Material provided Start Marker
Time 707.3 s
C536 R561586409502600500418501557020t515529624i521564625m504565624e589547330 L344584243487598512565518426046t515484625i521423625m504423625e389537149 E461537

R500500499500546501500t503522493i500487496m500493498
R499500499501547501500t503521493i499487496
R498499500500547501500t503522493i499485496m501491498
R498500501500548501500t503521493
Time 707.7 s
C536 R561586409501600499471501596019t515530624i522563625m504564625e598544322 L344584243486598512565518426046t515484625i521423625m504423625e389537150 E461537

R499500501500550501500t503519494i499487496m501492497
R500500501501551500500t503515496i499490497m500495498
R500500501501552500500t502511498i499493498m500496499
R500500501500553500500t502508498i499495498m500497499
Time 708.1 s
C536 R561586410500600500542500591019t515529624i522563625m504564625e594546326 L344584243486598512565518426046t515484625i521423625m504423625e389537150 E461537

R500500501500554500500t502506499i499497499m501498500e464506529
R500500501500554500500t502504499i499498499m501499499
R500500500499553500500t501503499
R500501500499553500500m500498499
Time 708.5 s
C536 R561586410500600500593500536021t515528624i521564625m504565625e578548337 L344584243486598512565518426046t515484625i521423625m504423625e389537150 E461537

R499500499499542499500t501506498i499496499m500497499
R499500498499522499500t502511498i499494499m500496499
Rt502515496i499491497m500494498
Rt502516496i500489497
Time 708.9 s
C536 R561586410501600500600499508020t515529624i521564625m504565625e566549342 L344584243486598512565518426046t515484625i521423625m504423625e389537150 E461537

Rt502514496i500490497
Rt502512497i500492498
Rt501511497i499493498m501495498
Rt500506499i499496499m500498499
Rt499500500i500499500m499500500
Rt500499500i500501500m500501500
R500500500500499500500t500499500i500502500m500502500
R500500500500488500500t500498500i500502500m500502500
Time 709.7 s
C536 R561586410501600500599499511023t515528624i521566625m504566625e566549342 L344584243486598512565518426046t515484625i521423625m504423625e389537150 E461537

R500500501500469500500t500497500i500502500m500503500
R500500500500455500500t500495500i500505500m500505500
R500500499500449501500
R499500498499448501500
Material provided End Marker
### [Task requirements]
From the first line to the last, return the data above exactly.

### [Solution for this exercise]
Time 707.3 s
C536 R561586409502600500418501557020t515529624i521564625m504565624e589547330 L344584243487598512565518426046t515484625i521423625m504423625e389537149 E461537

R500500499500546501500t503522493i500487496m500493498
R499500499501547501500t503521493i499487496
R498499500500547501500t503522493i499485496m501491498
R498500501500548501500t503521493
Time 707.7 s
C536 R561586409501600499471501596019t515530624i522563625m504564625e598544322 L344584243486598512565518426046t515484625i521423625m504423625e389537150 E461537

R499500501500550501500t503519494i499487496m501492497
R500500501501551500500t503515496i499490497m500495498
R500500501501552500500t502511498i499493498m500496499
R500500501500553500500t502508498i499495498m500497499
Time 708.1 s
C536 R561586410500600500542500591019t515529624i522563625m504564625e594546326 L344584243486598512565518426046t515484625i521423625m504423625e389537150 E461537

R500500501500554500500t502506499i499497499m501498500e464506529
R500500501500554500500t502504499i499498499m501499499
R500500500499553500500t501503499
R500501500499553500500m500498499
Time 708.5 s
C536 R561586410500600500593500536021t515528624i521564625m504565625e578548337 L344584243486598512565518426046t515484625i521423625m504423625e389537150 E461537

R499500499499542499500t501506498i499496499m500497499
R499500498499522499500t502511498i499494499m500496499
Rt502515496i499491497m500494498
Rt502516496i500489497
Time 708.9 s
C536 R561586410501600500600499508020t515529624i521564625m504565625e566549342 L344584243486598512565518426046t515484625i521423625m504423625e389537150 E461537

Rt502514496i500490497
Rt502512497i500492498
Rt501511497i499493498m501495498
Rt500506499i499496499m500498499
Rt499500500i500499500m499500500
Rt500499500i500501500m500501500
R500500500500499500500t500499500i500502500m500502500
R500500500500488500500t500498500i500502500m500502500
Time 709.7 s
C536 R561586410501600500599499511023t515528624i521566625m504566625e566549342 L344584243486598512565518426046t515484625i521423625m504423625e389537150 E461537

R500500501500469500500t500497500i500502500m500503500
R500500500500455500500t500495500i500505500m500505500
R500500499500449501500
R499500498499448501500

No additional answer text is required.